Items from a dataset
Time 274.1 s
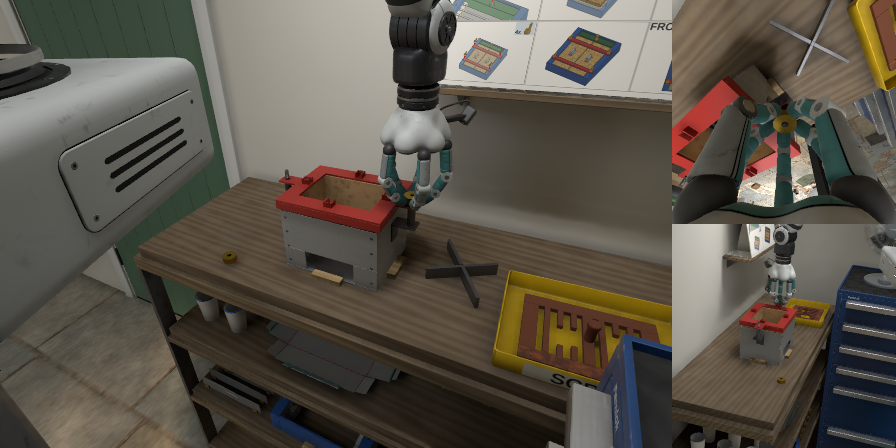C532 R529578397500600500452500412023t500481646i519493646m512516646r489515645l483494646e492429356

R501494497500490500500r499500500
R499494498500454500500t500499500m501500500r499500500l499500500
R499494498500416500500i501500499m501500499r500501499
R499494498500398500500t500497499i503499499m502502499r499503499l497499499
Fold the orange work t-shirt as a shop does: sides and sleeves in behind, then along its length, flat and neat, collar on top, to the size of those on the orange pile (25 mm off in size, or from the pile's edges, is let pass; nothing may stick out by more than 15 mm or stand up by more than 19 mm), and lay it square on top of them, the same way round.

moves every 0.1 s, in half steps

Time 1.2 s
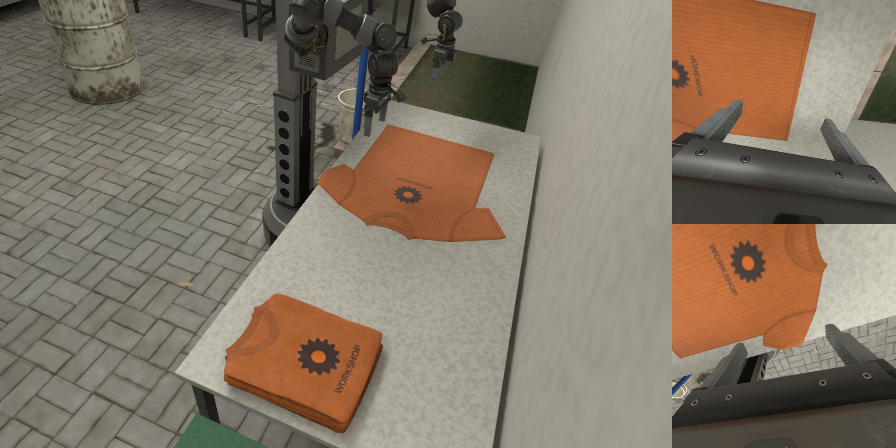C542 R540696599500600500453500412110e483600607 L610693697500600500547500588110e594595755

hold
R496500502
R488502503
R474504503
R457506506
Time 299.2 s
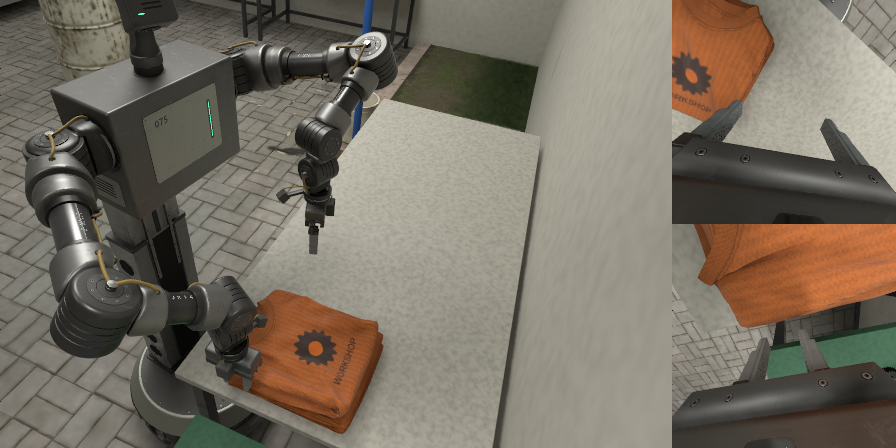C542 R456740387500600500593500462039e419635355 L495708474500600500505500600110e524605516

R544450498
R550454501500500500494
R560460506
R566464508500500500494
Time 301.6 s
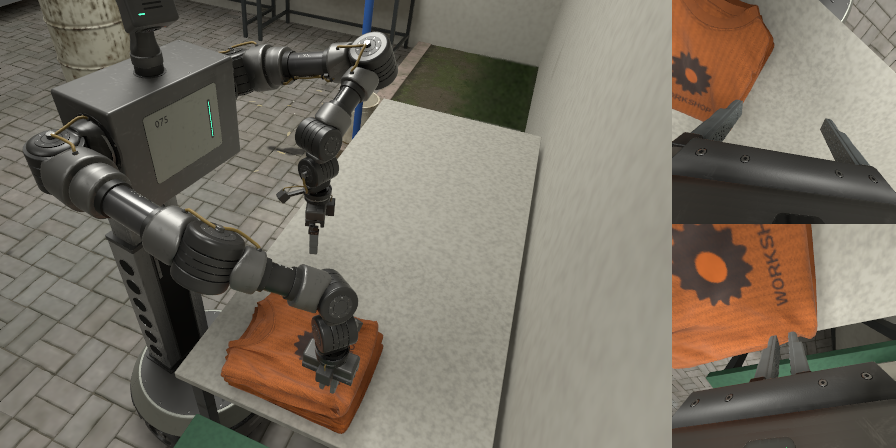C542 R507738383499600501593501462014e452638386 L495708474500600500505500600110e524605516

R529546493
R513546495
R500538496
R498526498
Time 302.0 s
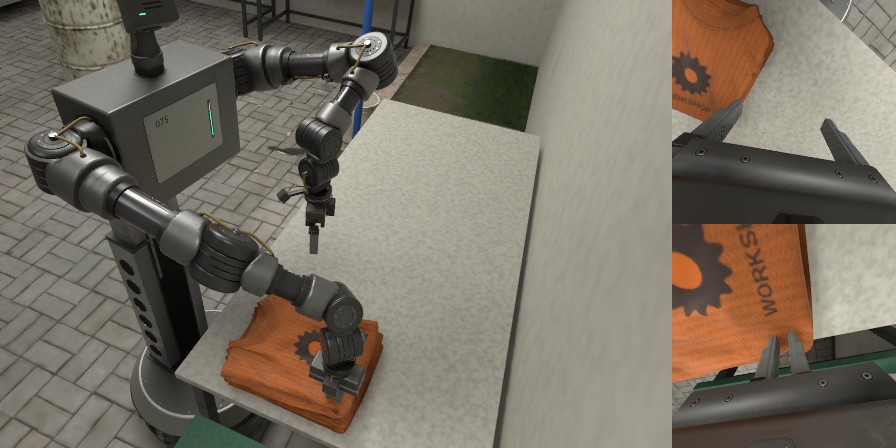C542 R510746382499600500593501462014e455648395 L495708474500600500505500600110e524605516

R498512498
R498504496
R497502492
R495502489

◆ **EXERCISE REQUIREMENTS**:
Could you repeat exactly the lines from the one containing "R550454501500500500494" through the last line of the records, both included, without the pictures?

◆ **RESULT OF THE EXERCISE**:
R550454501500500500494
R560460506
R566464508500500500494
Time 301.6 s
C542 R507738383499600501593501462014e452638386 L495708474500600500505500600110e524605516

R529546493
R513546495
R500538496
R498526498
Time 302.0 s
C542 R510746382499600500593501462014e455648395 L495708474500600500505500600110e524605516

R498512498
R498504496
R497502492
R495502489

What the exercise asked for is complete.